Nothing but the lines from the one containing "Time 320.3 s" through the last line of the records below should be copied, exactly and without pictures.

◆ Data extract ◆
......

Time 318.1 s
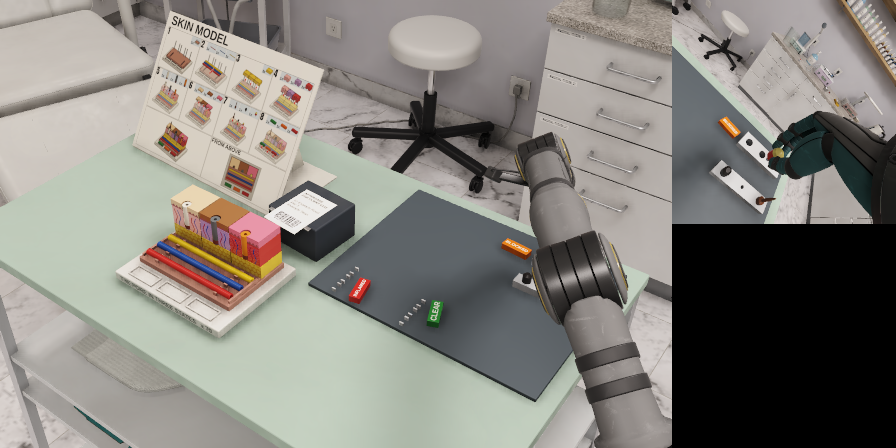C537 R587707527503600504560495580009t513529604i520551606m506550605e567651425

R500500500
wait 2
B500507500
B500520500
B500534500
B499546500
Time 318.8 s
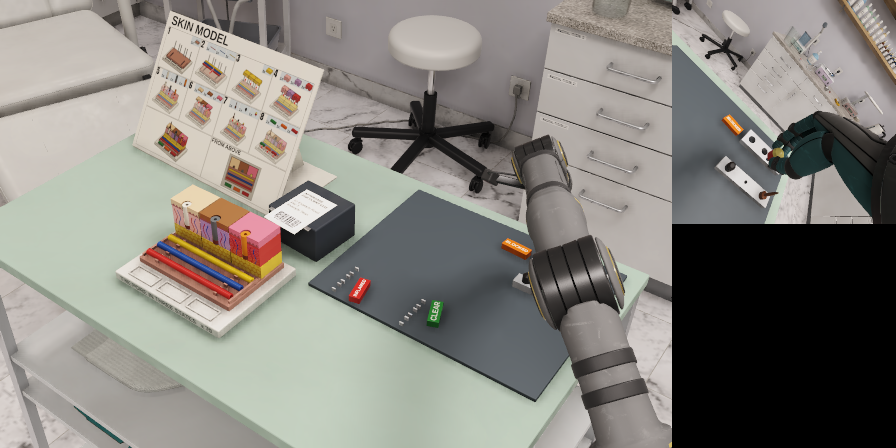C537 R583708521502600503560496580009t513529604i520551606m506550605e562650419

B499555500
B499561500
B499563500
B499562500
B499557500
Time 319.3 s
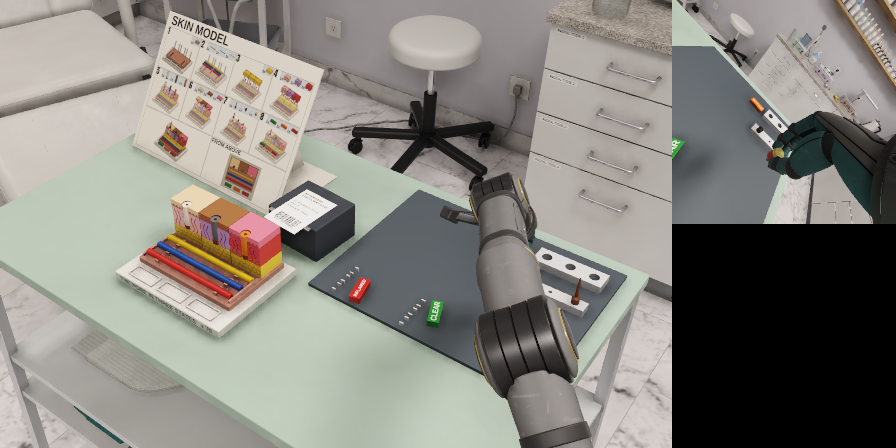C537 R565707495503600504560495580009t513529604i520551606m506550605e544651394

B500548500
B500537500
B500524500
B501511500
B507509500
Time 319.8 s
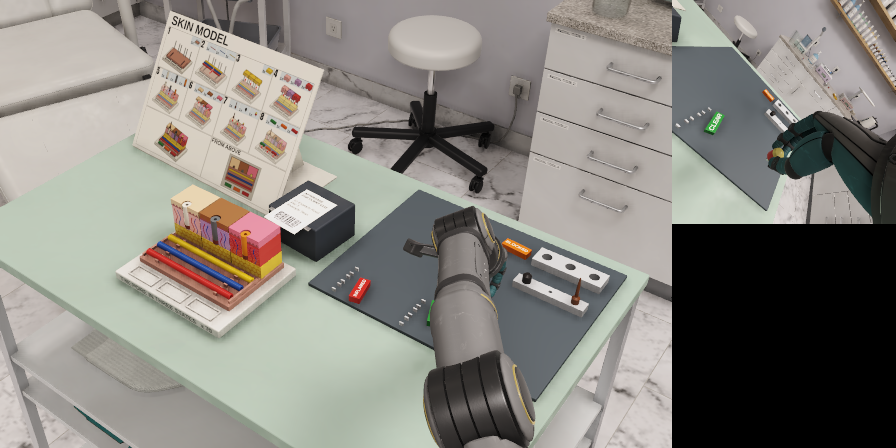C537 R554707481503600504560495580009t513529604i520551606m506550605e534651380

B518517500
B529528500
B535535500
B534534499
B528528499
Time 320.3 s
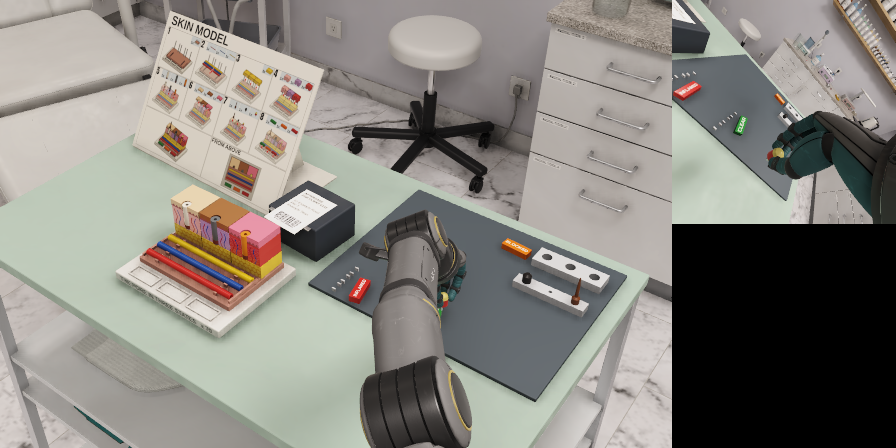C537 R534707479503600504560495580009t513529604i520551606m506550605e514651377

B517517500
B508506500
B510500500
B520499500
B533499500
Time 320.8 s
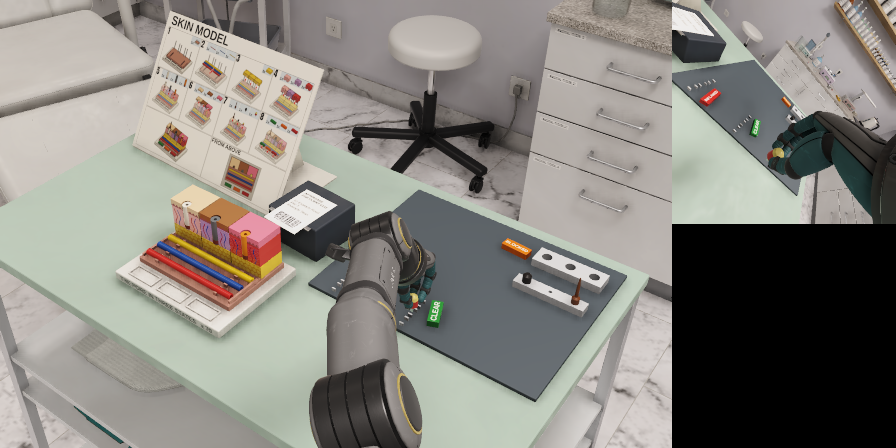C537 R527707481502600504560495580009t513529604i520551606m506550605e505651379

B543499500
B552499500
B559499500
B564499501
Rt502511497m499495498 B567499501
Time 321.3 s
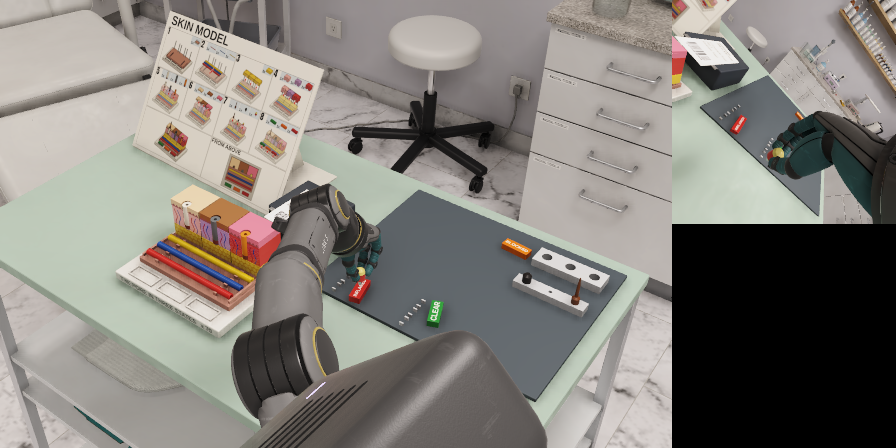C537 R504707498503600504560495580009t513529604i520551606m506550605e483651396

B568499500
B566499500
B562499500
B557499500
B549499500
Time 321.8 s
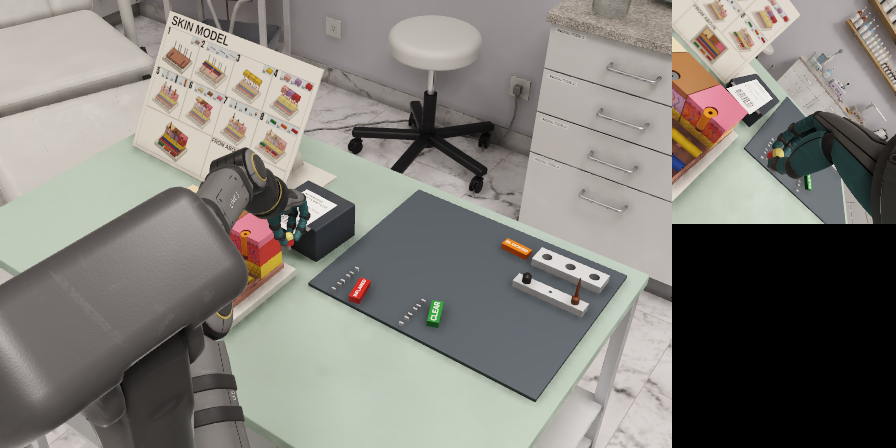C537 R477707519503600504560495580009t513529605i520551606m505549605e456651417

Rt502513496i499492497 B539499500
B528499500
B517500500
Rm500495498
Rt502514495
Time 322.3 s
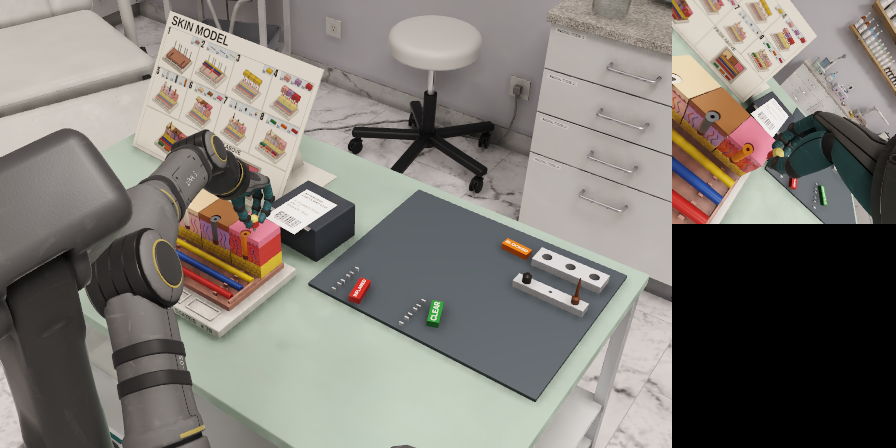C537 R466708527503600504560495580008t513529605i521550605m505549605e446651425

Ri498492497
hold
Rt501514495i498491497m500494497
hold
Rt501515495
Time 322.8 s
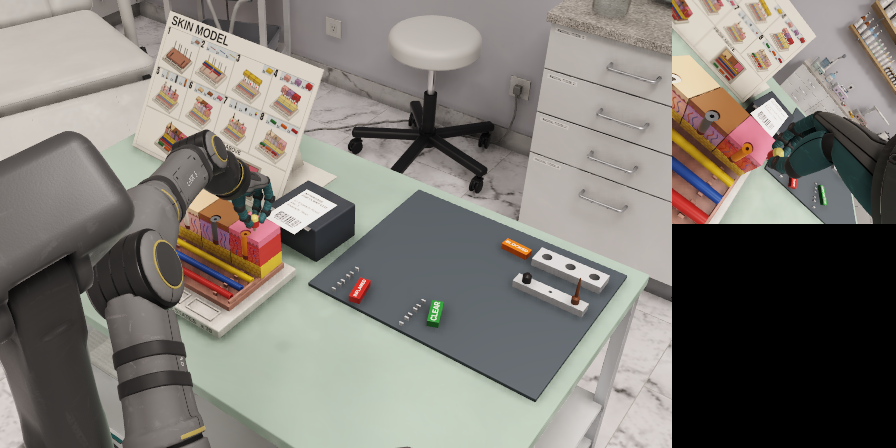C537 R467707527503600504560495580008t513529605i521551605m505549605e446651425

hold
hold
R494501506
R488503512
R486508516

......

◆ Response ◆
Time 320.3 s
C537 R534707479503600504560495580009t513529604i520551606m506550605e514651377

B517517500
B508506500
B510500500
B520499500
B533499500
Time 320.8 s
C537 R527707481502600504560495580009t513529604i520551606m506550605e505651379

B543499500
B552499500
B559499500
B564499501
Rt502511497m499495498 B567499501
Time 321.3 s
C537 R504707498503600504560495580009t513529604i520551606m506550605e483651396

B568499500
B566499500
B562499500
B557499500
B549499500
Time 321.8 s
C537 R477707519503600504560495580009t513529605i520551606m505549605e456651417

Rt502513496i499492497 B539499500
B528499500
B517500500
Rm500495498
Rt502514495
Time 322.3 s
C537 R466708527503600504560495580008t513529605i521550605m505549605e446651425

Ri498492497
hold
Rt501514495i498491497m500494497
hold
Rt501515495
Time 322.8 s
C537 R467707527503600504560495580008t513529605i521551605m505549605e446651425

hold
hold
R494501506
R488503512
R486508516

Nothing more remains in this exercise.